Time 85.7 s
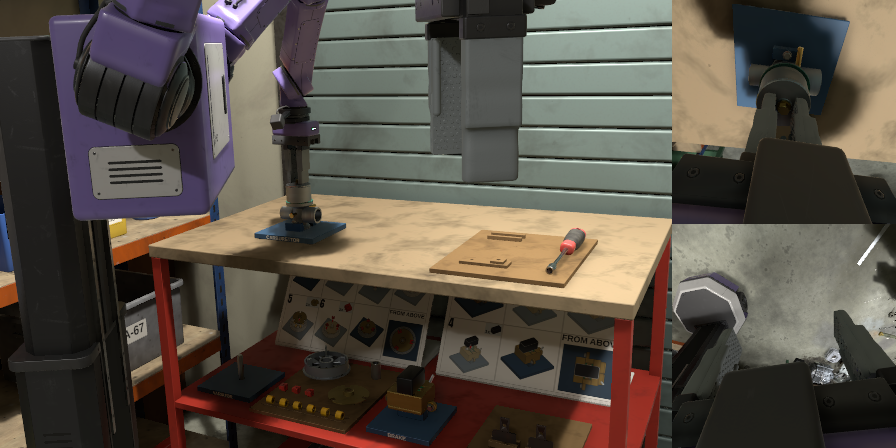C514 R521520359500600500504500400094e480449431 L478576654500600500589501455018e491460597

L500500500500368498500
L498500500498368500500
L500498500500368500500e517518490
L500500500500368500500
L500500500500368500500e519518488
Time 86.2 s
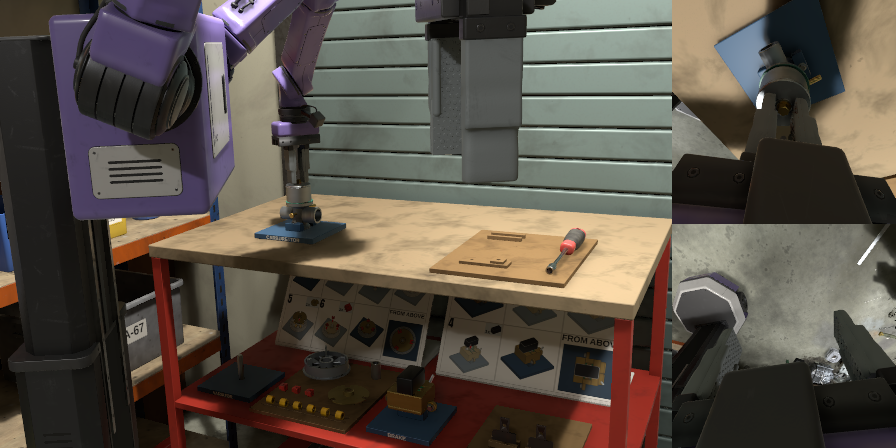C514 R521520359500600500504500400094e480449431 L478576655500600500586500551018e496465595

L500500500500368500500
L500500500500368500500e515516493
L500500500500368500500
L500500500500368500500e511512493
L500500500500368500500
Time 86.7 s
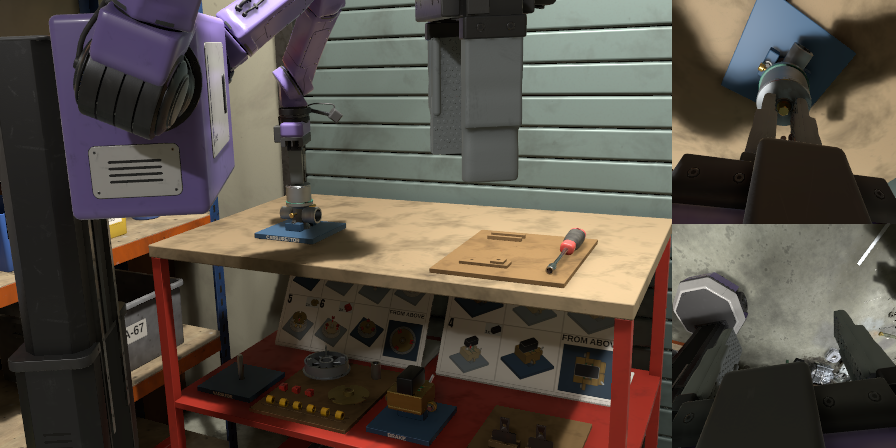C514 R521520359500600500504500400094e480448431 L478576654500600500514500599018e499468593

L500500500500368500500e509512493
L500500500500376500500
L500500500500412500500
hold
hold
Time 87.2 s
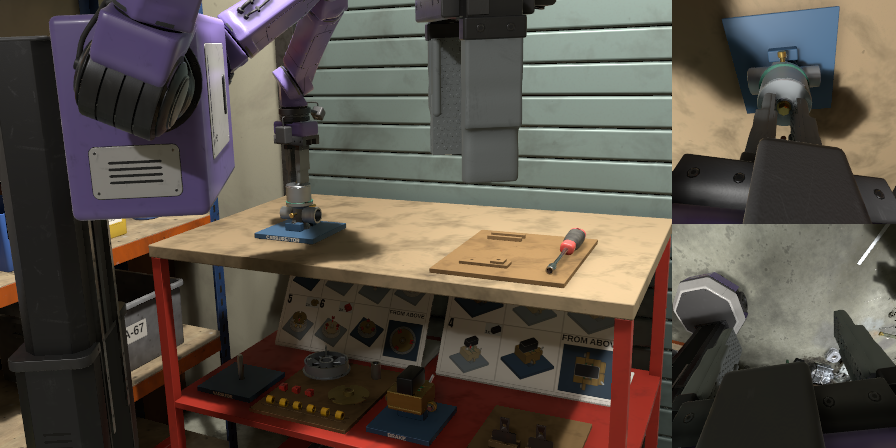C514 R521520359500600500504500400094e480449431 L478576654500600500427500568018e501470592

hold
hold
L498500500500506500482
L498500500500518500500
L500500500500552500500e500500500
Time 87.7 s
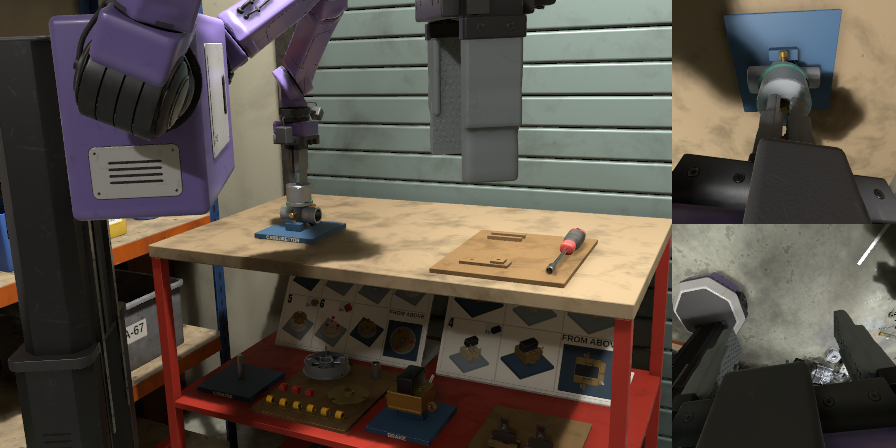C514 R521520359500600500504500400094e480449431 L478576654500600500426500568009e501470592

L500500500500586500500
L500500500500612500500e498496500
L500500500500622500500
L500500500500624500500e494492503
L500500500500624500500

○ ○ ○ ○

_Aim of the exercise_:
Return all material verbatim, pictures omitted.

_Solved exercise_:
Time 85.7 s
C514 R521520359500600500504500400094e480449431 L478576654500600500589501455018e491460597

L500500500500368498500
L498500500498368500500
L500498500500368500500e517518490
L500500500500368500500
L500500500500368500500e519518488
Time 86.2 s
C514 R521520359500600500504500400094e480449431 L478576655500600500586500551018e496465595

L500500500500368500500
L500500500500368500500e515516493
L500500500500368500500
L500500500500368500500e511512493
L500500500500368500500
Time 86.7 s
C514 R521520359500600500504500400094e480448431 L478576654500600500514500599018e499468593

L500500500500368500500e509512493
L500500500500376500500
L500500500500412500500
hold
hold
Time 87.2 s
C514 R521520359500600500504500400094e480449431 L478576654500600500427500568018e501470592

hold
hold
L498500500500506500482
L498500500500518500500
L500500500500552500500e500500500
Time 87.7 s
C514 R521520359500600500504500400094e480449431 L478576654500600500426500568009e501470592

L500500500500586500500
L500500500500612500500e498496500
L500500500500622500500
L500500500500624500500e494492503
L500500500500624500500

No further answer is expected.